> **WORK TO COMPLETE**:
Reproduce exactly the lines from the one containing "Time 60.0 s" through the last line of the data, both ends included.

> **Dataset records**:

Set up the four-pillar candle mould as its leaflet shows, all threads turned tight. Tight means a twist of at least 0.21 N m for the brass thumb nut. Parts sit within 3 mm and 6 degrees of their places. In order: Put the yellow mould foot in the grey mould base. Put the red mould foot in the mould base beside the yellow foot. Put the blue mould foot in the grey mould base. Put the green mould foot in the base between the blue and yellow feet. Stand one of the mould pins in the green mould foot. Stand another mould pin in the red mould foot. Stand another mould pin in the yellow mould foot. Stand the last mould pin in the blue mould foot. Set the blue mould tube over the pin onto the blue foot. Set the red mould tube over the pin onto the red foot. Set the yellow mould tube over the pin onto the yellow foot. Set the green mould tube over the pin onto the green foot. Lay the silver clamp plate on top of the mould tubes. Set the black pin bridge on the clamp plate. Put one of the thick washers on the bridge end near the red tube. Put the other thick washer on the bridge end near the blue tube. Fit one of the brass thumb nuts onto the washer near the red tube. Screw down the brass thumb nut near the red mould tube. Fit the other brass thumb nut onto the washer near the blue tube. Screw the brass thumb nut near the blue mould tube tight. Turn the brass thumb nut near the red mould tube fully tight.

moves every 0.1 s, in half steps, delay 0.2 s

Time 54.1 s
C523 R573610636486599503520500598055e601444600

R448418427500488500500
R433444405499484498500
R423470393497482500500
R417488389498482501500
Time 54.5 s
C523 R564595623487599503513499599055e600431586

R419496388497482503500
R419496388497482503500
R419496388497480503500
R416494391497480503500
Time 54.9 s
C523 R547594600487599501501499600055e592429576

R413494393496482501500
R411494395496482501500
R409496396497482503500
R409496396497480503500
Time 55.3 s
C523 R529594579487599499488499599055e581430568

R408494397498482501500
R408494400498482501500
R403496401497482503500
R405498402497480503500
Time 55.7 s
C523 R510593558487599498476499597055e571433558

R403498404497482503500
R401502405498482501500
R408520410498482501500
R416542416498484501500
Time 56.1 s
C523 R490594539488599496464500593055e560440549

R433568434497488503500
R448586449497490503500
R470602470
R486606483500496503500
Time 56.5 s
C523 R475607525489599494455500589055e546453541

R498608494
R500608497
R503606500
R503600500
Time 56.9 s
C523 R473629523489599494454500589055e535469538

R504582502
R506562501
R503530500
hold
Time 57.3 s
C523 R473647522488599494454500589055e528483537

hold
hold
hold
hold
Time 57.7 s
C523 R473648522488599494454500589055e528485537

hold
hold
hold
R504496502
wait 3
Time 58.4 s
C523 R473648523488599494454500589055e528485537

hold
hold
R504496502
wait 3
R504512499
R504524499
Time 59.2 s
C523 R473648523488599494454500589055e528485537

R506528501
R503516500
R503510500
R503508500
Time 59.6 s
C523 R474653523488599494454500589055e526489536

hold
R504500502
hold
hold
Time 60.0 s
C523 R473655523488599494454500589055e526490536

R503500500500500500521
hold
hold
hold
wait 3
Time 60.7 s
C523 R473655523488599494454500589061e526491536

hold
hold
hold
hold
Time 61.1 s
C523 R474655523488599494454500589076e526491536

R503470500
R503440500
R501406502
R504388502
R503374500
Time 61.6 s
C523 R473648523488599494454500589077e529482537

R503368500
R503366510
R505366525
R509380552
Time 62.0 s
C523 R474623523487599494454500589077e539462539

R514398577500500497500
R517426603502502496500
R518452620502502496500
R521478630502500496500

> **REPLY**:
Time 60.0 s
C523 R473655523488599494454500589055e526490536

R503500500500500500521
hold
hold
hold
wait 3
Time 60.7 s
C523 R473655523488599494454500589061e526491536

hold
hold
hold
hold
Time 61.1 s
C523 R474655523488599494454500589076e526491536

R503470500
R503440500
R501406502
R504388502
R503374500
Time 61.6 s
C523 R473648523488599494454500589077e529482537

R503368500
R503366510
R505366525
R509380552
Time 62.0 s
C523 R474623523487599494454500589077e539462539

R514398577500500497500
R517426603502502496500
R518452620502502496500
R521478630502500496500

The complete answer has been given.